Sociologue des religions et spécialiste de l’ésotérisme contemporain, Damien Karbovnik, enseignant à l’Université de Strasbourg, analyse dans son essai Le développement personnel, nouvel opium du peuple, un phénomène en plein essor qu’il relie à la précarisation du travail et à l’accroissement des inégalités.
Pour Damien Karbovnik, le développement personnel repose sur une promesse. « Il s’agit de libérer un potentiel intérieur pour devenir une meilleure version de soi-même ». Ses adeptes viennent de tous les milieux, mais ses formes varient selon les classes sociales. La méditation séduit les cadres, l’astrologie touche plus largement. Si certains y voient un outil d’émancipation, d’autres s’y perdent, parfois jusqu’à la précarisation.

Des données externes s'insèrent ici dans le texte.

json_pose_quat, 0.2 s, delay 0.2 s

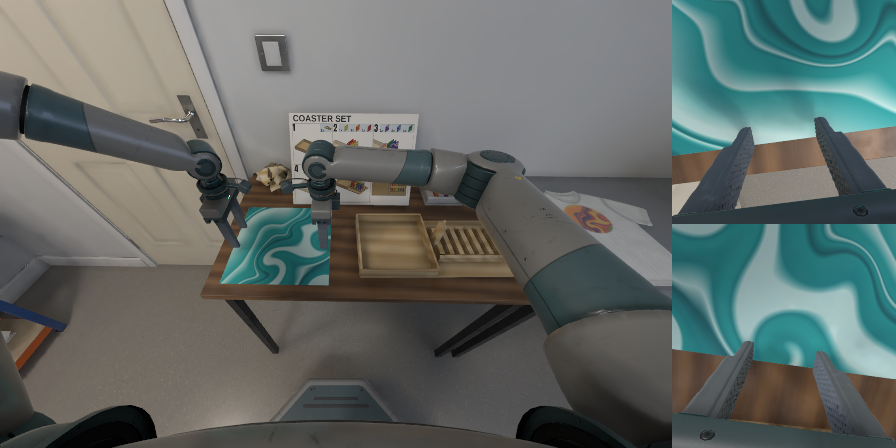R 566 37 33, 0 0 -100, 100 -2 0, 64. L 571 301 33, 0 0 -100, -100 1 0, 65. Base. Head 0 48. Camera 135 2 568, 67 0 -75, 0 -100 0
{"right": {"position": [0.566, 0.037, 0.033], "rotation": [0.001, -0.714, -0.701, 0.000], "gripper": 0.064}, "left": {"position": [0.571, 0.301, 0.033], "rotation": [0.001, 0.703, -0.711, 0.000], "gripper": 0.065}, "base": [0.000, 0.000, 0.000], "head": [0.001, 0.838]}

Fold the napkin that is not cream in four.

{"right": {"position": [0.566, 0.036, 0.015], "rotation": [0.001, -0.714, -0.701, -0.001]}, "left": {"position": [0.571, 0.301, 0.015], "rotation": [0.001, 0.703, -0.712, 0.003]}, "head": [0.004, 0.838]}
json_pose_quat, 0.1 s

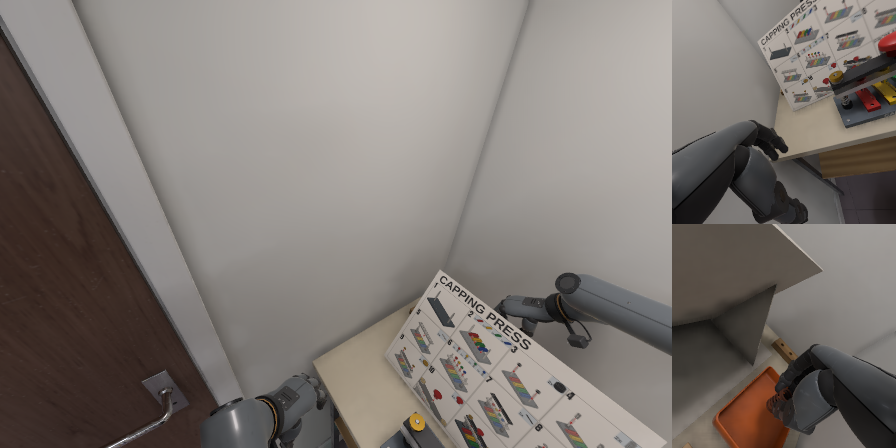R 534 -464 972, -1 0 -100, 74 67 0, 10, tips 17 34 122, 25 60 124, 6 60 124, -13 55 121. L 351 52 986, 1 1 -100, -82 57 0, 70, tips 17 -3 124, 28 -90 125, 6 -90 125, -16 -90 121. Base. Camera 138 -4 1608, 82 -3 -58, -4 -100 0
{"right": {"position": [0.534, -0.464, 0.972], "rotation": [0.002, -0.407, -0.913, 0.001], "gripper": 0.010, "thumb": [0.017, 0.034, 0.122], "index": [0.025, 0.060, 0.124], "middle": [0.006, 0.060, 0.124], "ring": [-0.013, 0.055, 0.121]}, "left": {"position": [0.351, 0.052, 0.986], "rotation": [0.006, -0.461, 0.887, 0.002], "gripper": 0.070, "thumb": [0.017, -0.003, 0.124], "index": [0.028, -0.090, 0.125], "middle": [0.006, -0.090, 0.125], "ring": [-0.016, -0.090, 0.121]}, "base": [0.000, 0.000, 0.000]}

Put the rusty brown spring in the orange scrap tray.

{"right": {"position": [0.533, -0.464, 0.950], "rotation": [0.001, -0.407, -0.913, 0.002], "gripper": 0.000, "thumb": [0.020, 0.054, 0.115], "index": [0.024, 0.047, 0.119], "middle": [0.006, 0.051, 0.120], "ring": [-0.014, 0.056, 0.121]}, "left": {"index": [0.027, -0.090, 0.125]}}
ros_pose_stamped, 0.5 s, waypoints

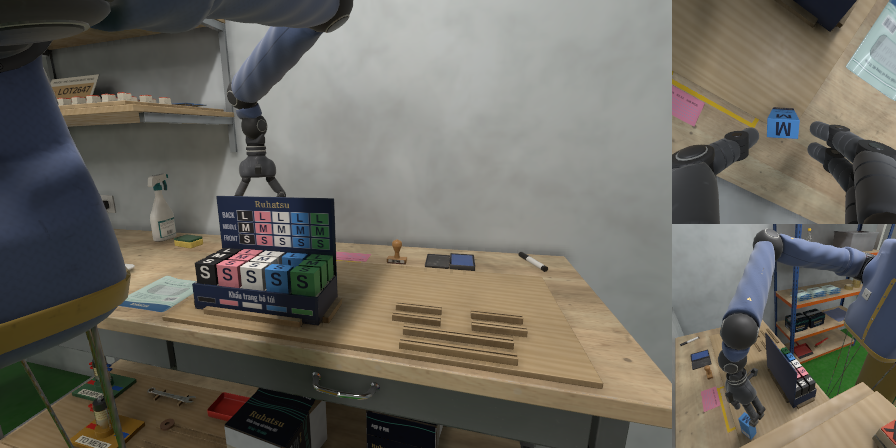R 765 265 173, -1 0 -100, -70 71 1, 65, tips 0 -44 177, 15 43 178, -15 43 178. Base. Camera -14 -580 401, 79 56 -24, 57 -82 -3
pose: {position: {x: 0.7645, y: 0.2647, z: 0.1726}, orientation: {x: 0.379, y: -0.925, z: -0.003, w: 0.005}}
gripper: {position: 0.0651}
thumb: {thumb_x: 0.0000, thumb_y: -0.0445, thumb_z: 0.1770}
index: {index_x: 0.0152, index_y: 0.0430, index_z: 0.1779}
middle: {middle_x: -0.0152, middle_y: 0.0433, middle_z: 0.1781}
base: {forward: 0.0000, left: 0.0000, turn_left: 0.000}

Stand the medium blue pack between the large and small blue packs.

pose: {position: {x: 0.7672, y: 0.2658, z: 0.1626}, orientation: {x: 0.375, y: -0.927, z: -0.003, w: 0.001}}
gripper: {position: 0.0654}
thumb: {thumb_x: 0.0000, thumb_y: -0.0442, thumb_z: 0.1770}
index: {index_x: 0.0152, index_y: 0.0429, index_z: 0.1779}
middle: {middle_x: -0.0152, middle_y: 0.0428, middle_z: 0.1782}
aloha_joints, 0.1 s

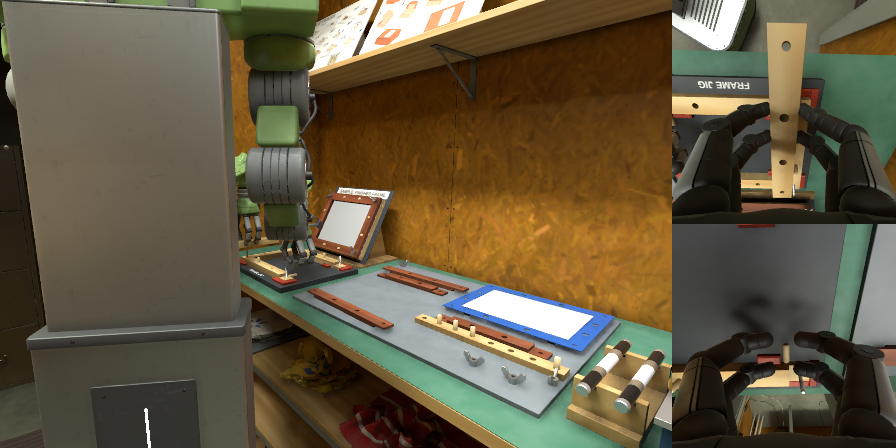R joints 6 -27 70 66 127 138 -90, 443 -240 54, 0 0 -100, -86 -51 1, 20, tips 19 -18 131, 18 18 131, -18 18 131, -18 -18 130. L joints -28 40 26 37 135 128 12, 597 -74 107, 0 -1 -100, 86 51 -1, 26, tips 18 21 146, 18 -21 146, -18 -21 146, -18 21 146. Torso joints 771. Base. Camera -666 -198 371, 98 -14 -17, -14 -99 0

S’appuyant sur quinze ans d’enquête ethnographique, Damien Karbovnik montre que cette quête est sans fin. « Les pratiquants passent de méthode en méthode et sont toujours en chemin ». Le sociologue compare cette recherche infinie à une nouvelle forme de croyance. « Le développement personnel remplit la fonction symbolique qu’occupait autrefois la religion, offrant du sens et un cadre dans un monde désenchanté ». Il y voit un « opium du peuple », qui apaise la souffrance individuelle tout en détournant de l’intérêt pour le collectif.
Selon lui, la subjectivité est au cœur de ce système. « Chacun doit travailler sur soi pour aller mieux, au risque d’une culpabilité accrue quand cela échoue. Et si certains acteurs tentent de scientifiser ces pratiques, notamment via la pleine conscience, cela ne résout pas le paradoxe d’un bonheur impossible à mesurer ».
Damien Karbovnik pointe aussi l’infiltration de ces discours dans les institutions publiques, universités, collectivités, hôpitaux, qu’il explique par la crise du sens et le désengagement de l’État. « Le développement personnel s’installe là où les services publics se retirent. Même les milieux militants y recourent. Ce qui traduit bien un glissement du collectif vers l’individuel… Changer le monde en se changeant soi-même ».
Aujourd’hui, le marché mondial du bien-être est estimé à 1 500 milliards de dollars. Derrière la quête de sérénité, Karbovnik pointe une logique consumériste. « Acheter du bien-être revient à entretenir un système capitaliste qui parle le langage de la performance, de la résilience et de la compétitivité. L’individu devient un produit à optimiser ». Et le phénomène est pervers car « quand on achète du bien-être, on n’a pas l’impression de consommer ».
Pour conclure, le chercheur estime que « le développement personnel n’est ni bon ni mauvais, il est surtout révélateur d’une époque où être soi ne suffit plus ».
KARBOVNIK, Damien. Le développement personnel, nouvel opium du peuple. Éditions des Equateurs. 2025. 224 p.